Limited Liability Company
A limited liability company is a business formed by an organizer who may, but need not be a member. It is a business entity separate from its members and liability is limited to the financial contribution made by the member. The members are the owners of the company. The management of the company is carried out by its members, unless the Articles of Organization provide for management by managers. Governance is set forth by the Articles of Organization or operating agreement. A limited liability company is formed by filing the Articles of Organization (form CSCL/CD-700) with the Bureau.
- Limited Liability Company Act (Act 23 of 1993)
- Limited Liability Company Forms
- Use of Laser Equipment by Health Professionals Dec. 5, 2005 Michigan Department of Community Health position statement. Practice of medicine within corporation and limited liability companies.

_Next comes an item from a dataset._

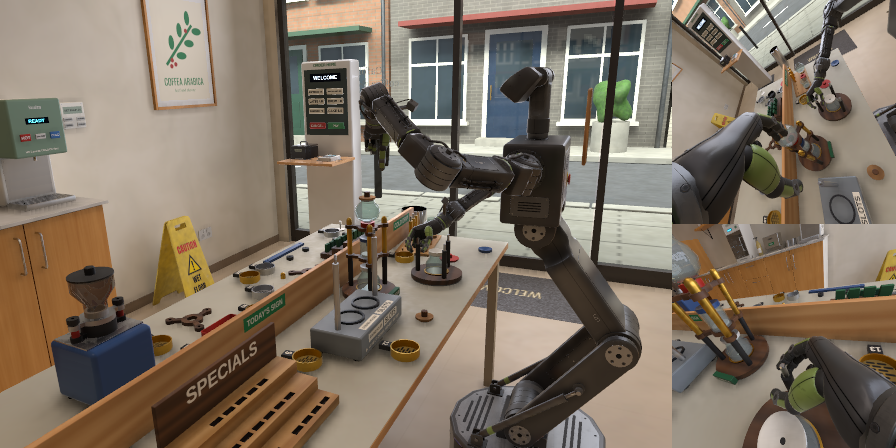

Limited liability companies are formed for the purpose of generating profit, while limiting taxes and liability. Limited liability companies have all the powers granted to a corporation.
A professional limited liability company, as the name implies, is a company made up of licensed persons who have been legally authorized to provide a professional service. Professional limited liability companies must consist of at least one member who is licensed in each professional service being offered. If there is more than one member, they must all be licensed to provide the services of the company. Those professions which must form as a professional service limited liability company are dentists, osteopathic physicians, physicians, surgeons, doctors of divinity or other clergy and attorneys at law.
A foreign limited liability company is one that is formed under the laws of another jurisdiction. Foreign limited liability companies that are "transacting business" in Michigan must first obtain a Certificate of Authority from this agency. The term "transacting business" is a technical term. The Michigan Limited Liability Company Act sets out particular activities, which in and of themselves do not constitute transacting business. In determining whether it is necessary to obtain a Certificate of Authority, the limited liability company should look at its proposed activities in this state, the statute, and applicable court decisions.